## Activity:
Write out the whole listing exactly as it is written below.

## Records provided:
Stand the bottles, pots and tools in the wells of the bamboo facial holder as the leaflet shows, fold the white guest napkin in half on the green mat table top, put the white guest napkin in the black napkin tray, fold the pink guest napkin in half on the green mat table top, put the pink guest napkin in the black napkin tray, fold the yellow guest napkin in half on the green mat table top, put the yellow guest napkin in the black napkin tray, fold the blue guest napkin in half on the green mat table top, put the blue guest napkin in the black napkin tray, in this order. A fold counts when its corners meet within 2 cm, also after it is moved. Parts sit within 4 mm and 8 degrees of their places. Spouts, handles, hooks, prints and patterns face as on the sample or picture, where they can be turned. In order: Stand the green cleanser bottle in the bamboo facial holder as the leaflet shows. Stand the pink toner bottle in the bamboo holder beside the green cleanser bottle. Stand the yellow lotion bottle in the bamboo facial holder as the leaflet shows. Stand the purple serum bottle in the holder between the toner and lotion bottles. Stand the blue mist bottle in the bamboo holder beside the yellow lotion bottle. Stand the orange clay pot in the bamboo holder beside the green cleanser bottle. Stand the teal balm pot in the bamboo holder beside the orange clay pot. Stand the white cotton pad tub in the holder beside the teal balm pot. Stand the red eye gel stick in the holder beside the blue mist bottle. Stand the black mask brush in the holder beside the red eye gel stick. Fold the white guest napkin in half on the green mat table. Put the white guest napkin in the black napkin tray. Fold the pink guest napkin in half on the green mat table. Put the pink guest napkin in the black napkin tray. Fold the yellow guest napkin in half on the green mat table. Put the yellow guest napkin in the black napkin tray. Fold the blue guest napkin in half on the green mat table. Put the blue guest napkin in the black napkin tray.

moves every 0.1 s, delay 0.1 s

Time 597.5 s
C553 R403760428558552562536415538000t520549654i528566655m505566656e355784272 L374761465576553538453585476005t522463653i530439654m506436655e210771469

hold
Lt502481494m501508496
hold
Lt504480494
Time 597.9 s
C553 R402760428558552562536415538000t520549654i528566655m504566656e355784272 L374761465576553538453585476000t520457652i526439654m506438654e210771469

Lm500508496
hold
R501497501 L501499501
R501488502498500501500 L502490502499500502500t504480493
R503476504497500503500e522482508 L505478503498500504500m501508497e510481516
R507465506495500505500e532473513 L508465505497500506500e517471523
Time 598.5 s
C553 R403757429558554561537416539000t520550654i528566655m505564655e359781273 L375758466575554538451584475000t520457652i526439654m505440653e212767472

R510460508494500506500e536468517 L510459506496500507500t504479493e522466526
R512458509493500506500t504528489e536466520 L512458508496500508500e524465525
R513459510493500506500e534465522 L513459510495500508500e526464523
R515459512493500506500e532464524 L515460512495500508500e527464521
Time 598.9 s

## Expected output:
Stand the bottles, pots and tools in the wells of the bamboo facial holder as the leaflet shows, fold the white guest napkin in half on the green mat table top, put the white guest napkin in the black napkin tray, fold the pink guest napkin in half on the green mat table top, put the pink guest napkin in the black napkin tray, fold the yellow guest napkin in half on the green mat table top, put the yellow guest napkin in the black napkin tray, fold the blue guest napkin in half on the green mat table top, put the blue guest napkin in the black napkin tray, in this order. A fold counts when its corners meet within 2 cm, also after it is moved. Parts sit within 4 mm and 8 degrees of their places. Spouts, handles, hooks, prints and patterns face as on the sample or picture, where they can be turned. In order: Stand the green cleanser bottle in the bamboo facial holder as the leaflet shows. Stand the pink toner bottle in the bamboo holder beside the green cleanser bottle. Stand the yellow lotion bottle in the bamboo facial holder as the leaflet shows. Stand the purple serum bottle in the holder between the toner and lotion bottles. Stand the blue mist bottle in the bamboo holder beside the yellow lotion bottle. Stand the orange clay pot in the bamboo holder beside the green cleanser bottle. Stand the teal balm pot in the bamboo holder beside the orange clay pot. Stand the white cotton pad tub in the holder beside the teal balm pot. Stand the red eye gel stick in the holder beside the blue mist bottle. Stand the black mask brush in the holder beside the red eye gel stick. Fold the white guest napkin in half on the green mat table. Put the white guest napkin in the black napkin tray. Fold the pink guest napkin in half on the green mat table. Put the pink guest napkin in the black napkin tray. Fold the yellow guest napkin in half on the green mat table. Put the yellow guest napkin in the black napkin tray. Fold the blue guest napkin in half on the green mat table. Put the blue guest napkin in the black napkin tray.

moves every 0.1 s, delay 0.1 s

Time 597.5 s
C553 R403760428558552562536415538000t520549654i528566655m505566656e355784272 L374761465576553538453585476005t522463653i530439654m506436655e210771469

hold
Lt502481494m501508496
hold
Lt504480494
Time 597.9 s
C553 R402760428558552562536415538000t520549654i528566655m504566656e355784272 L374761465576553538453585476000t520457652i526439654m506438654e210771469

Lm500508496
hold
R501497501 L501499501
R501488502498500501500 L502490502499500502500t504480493
R503476504497500503500e522482508 L505478503498500504500m501508497e510481516
R507465506495500505500e532473513 L508465505497500506500e517471523
Time 598.5 s
C553 R403757429558554561537416539000t520550654i528566655m505564655e359781273 L375758466575554538451584475000t520457652i526439654m505440653e212767472

R510460508494500506500e536468517 L510459506496500507500t504479493e522466526
R512458509493500506500t504528489e536466520 L512458508496500508500e524465525
R513459510493500506500e534465522 L513459510495500508500e526464523
R515459512493500506500e532464524 L515460512495500508500e527464521
Time 598.9 s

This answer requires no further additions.